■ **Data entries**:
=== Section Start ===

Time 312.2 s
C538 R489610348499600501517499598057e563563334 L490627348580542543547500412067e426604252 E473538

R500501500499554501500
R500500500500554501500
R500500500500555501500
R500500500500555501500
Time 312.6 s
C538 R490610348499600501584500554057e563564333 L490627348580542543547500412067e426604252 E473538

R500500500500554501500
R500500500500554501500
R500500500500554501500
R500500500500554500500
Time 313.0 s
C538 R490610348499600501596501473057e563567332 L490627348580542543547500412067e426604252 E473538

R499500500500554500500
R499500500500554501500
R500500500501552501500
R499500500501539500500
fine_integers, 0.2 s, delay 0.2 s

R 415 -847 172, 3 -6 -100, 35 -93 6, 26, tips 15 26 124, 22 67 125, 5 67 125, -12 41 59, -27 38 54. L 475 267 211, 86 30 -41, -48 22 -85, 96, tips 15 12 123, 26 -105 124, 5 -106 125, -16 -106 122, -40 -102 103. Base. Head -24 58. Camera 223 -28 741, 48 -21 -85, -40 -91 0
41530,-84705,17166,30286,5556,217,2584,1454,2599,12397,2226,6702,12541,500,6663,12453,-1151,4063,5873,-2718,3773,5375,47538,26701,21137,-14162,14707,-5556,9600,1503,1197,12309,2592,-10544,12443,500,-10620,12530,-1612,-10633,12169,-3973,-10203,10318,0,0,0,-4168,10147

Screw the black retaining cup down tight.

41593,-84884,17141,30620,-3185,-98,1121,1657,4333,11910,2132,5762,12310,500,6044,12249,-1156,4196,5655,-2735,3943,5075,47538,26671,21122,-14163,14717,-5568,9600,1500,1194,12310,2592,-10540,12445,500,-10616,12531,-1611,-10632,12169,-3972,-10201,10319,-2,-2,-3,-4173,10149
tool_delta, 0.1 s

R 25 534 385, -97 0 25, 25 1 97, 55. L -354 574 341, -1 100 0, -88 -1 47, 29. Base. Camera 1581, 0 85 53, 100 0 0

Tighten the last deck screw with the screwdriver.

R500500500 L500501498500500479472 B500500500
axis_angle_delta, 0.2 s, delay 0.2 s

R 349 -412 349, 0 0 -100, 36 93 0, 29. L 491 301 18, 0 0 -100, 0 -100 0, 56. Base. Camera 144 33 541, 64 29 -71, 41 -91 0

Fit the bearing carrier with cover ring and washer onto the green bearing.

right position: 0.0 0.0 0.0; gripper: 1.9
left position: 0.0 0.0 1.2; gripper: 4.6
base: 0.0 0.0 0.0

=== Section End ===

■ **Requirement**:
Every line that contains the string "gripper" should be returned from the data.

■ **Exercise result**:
right position: 0.0 0.0 0.0; gripper: 1.9
left position: 0.0 0.0 1.2; gripper: 4.6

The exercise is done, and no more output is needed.